The Belgian Comic Strip Centre in Brussels is marking its 25th anniversary. All weekend special activities are being planned and the artists Peyo and Pieter De Poortere are both being given a permanent room of their own. The festivities coincide with the launch of a new exhibition devoted to how to discover Brussels by strip cartoon.

It was in October 1989 that King Boudewijn and Queen Fabiola opened the Strip Cartoon Centre making it the world's oldest surviving strip cartoon centre today. This year some 200,000 visitors are expected to file through its doors, but only 20 percent of these visitors are Belgians.

The centre provides a home for original works and publications, but is also a centre for scientific research and learning.

Peyo, the father of the Smurfs, now gets a room all to himself. 'Picturing Brussels' is the name of the new exhibition that allows you to discover the neighbourhoods of Brussels thanks to the work of strip cartoonists who have illustrated the Brussels of their time.

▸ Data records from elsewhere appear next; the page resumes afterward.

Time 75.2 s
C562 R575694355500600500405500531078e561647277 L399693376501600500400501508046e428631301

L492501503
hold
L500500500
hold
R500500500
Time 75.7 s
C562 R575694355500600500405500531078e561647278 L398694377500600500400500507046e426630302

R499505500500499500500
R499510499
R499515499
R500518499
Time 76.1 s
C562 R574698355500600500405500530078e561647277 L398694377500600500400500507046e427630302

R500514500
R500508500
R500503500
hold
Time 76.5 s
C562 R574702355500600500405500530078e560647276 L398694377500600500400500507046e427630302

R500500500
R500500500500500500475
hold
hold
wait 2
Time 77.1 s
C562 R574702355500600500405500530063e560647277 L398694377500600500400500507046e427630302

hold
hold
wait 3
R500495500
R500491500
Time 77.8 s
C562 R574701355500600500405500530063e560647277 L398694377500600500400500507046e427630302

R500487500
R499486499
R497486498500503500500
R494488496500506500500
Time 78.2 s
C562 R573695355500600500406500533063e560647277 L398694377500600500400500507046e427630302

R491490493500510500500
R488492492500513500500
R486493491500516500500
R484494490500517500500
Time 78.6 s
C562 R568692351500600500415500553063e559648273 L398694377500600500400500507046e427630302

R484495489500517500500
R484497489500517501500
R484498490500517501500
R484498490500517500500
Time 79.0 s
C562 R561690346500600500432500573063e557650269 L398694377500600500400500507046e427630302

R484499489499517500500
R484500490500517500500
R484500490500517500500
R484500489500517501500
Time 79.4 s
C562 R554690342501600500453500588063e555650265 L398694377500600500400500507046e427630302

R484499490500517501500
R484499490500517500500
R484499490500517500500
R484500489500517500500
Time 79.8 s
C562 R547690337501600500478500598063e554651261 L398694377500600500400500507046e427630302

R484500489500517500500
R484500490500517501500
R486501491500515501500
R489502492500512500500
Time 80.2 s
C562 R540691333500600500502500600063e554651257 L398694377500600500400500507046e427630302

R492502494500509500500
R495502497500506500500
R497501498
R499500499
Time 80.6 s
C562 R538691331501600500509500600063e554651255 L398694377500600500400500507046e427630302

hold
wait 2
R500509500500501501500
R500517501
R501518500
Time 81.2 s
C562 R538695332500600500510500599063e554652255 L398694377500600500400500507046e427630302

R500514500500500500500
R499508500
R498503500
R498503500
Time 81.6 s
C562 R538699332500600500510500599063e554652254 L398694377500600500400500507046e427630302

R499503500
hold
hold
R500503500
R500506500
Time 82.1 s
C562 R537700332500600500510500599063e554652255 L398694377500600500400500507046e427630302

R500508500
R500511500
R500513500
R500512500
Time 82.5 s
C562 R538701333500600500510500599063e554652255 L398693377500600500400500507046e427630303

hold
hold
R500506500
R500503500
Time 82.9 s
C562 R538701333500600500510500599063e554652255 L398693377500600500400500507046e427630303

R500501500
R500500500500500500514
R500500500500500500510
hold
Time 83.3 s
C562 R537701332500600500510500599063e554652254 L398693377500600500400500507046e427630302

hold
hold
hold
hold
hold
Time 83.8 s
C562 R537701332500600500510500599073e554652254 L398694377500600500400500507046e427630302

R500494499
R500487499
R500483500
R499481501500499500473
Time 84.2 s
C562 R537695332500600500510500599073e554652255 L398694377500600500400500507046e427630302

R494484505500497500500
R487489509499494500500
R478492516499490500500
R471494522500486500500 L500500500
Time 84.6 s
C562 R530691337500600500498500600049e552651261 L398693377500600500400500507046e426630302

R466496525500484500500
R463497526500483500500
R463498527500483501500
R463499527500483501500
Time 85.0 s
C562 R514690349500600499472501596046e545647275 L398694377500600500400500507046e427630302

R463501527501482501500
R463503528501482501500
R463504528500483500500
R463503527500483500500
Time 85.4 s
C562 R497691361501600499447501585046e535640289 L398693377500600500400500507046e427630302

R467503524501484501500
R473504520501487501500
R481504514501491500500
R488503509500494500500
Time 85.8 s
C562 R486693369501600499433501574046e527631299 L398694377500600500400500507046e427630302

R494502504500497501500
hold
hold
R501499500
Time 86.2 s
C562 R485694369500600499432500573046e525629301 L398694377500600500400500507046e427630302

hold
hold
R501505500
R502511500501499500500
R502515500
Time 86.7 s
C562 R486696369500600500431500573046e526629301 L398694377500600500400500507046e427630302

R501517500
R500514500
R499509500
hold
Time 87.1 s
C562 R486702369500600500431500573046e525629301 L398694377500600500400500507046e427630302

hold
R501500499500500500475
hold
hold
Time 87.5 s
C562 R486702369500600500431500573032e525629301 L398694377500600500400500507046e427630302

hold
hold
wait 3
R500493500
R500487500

One hundred and thirty original works are on show.

The first results of Google Online's trolley visit to the centre are already visible. At the beginning of September Google visited Brussels to make the Comic Strip Centre the first Belgian museum to which you can pay a virtual visit. The Belgian Comic Strip Centre's Willem Degraeve: "We opened our browser this morning and witnessed how you can already visit the entrance hall and the ground floor.